矩形熱虹吸管迴路的原理主要是因為蒸發端和冷凝端之盤管外側的溫度不同，導致管內流體密度的變化，加上重力場作用可以使管內冷媒流體循環流動，在設計上中多半用於大型的熱交換裝置，如：大樓冰水系統或太陽能集熱系統。
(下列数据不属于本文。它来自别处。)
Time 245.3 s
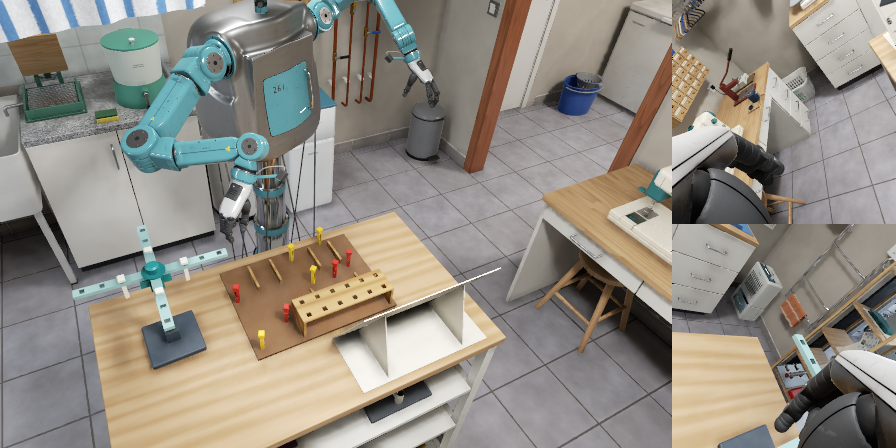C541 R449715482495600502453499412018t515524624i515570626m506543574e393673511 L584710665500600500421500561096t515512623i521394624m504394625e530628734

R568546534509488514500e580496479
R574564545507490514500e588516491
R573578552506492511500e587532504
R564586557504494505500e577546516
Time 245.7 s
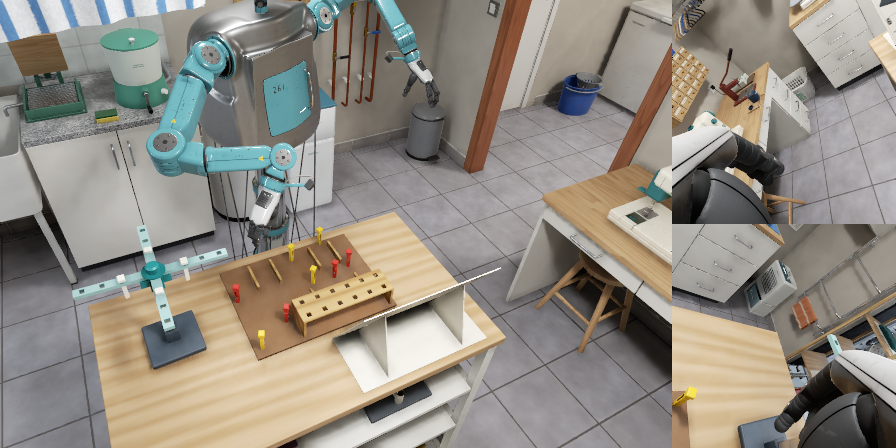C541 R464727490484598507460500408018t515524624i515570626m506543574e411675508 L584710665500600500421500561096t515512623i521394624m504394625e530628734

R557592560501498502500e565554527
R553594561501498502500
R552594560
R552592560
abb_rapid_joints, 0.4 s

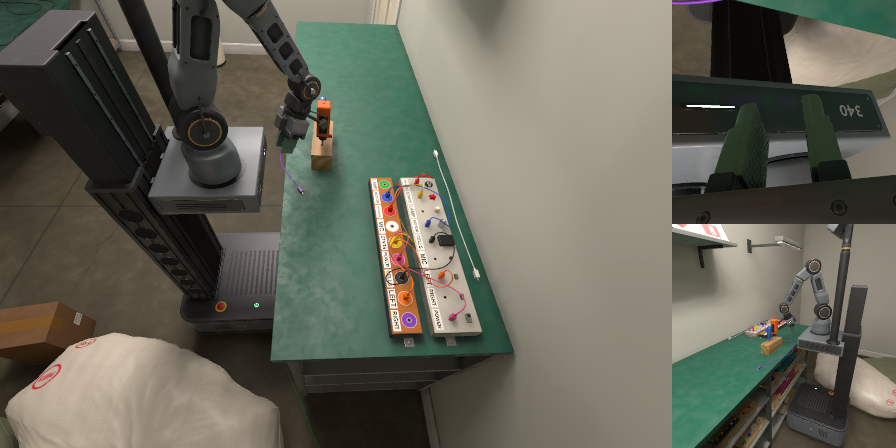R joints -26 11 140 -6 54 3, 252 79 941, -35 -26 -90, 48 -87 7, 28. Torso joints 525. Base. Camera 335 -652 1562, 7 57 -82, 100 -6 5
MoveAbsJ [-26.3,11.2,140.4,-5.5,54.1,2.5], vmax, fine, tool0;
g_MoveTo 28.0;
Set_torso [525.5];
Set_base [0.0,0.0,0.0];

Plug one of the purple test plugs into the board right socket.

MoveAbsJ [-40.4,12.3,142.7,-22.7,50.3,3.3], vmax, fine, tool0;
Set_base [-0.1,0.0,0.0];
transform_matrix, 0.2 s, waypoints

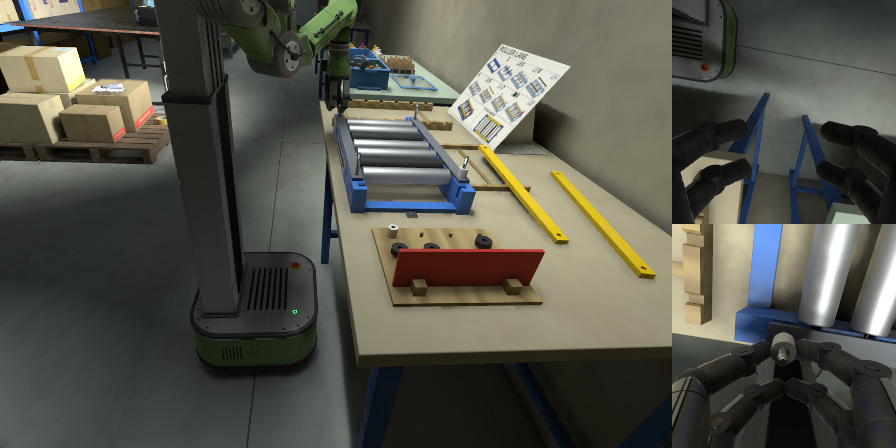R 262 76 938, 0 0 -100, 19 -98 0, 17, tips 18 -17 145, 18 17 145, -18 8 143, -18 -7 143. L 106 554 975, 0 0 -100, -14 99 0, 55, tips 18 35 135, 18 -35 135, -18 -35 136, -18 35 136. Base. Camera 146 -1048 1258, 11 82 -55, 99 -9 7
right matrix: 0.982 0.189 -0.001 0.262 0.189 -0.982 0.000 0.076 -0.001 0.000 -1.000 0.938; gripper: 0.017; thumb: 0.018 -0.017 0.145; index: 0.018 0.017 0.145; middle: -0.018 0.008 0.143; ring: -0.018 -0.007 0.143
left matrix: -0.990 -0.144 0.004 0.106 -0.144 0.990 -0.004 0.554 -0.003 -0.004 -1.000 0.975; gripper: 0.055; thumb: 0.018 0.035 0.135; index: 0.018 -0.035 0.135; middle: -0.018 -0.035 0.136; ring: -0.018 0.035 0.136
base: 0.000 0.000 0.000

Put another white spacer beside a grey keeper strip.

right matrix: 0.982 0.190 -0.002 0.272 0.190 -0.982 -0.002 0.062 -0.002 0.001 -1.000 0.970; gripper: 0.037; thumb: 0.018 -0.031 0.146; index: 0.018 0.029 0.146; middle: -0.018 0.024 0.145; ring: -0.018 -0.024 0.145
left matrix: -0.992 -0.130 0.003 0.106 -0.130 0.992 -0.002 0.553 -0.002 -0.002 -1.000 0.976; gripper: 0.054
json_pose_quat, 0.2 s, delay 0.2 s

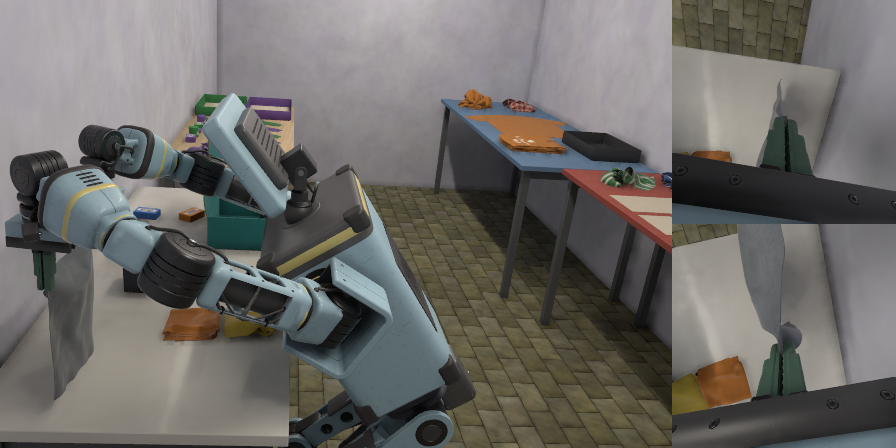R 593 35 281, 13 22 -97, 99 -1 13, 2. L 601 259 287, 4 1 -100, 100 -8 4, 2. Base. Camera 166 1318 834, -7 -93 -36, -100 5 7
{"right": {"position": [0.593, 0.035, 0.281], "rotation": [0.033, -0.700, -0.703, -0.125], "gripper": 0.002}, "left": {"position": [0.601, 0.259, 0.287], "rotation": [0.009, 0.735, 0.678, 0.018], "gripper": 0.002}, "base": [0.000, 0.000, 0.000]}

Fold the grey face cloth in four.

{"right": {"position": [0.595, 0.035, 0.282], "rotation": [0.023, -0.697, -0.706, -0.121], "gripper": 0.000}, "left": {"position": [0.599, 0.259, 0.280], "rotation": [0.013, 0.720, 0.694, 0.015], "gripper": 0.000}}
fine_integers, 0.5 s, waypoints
本文主旨主要在討論矩形熱虹吸管迴路的熱流分析，模擬矩形熱虹吸管迴路蒸發端與冷凝端的熱傳方式，在蒸發端計算中考慮加熱、兩相熱傳與過熱蒸汽的熱流現象；相同地在冷凝端也加入反過熱蒸汽、冷凝與過冷液態的計算，並且運用熱交換器的計算模式套用至熱虹吸管迴路，分析空氣在蒸發端與冷凝端進風與出風的狀態。
依據模擬結果的顯示，空氣經由矩形熱虹吸管迴路的確有降溫與升溫的效果，若改變相關熱虹吸管迴路的參數可以得到不同降溫與升溫變化，且在熱虹吸管迴路蒸發端中亦有除濕的效果，將這些空氣的出風參數帶入另一個空調系統模擬，討論矩形熱虹吸管迴路是否可以輔助空調系統，達到省能的功效。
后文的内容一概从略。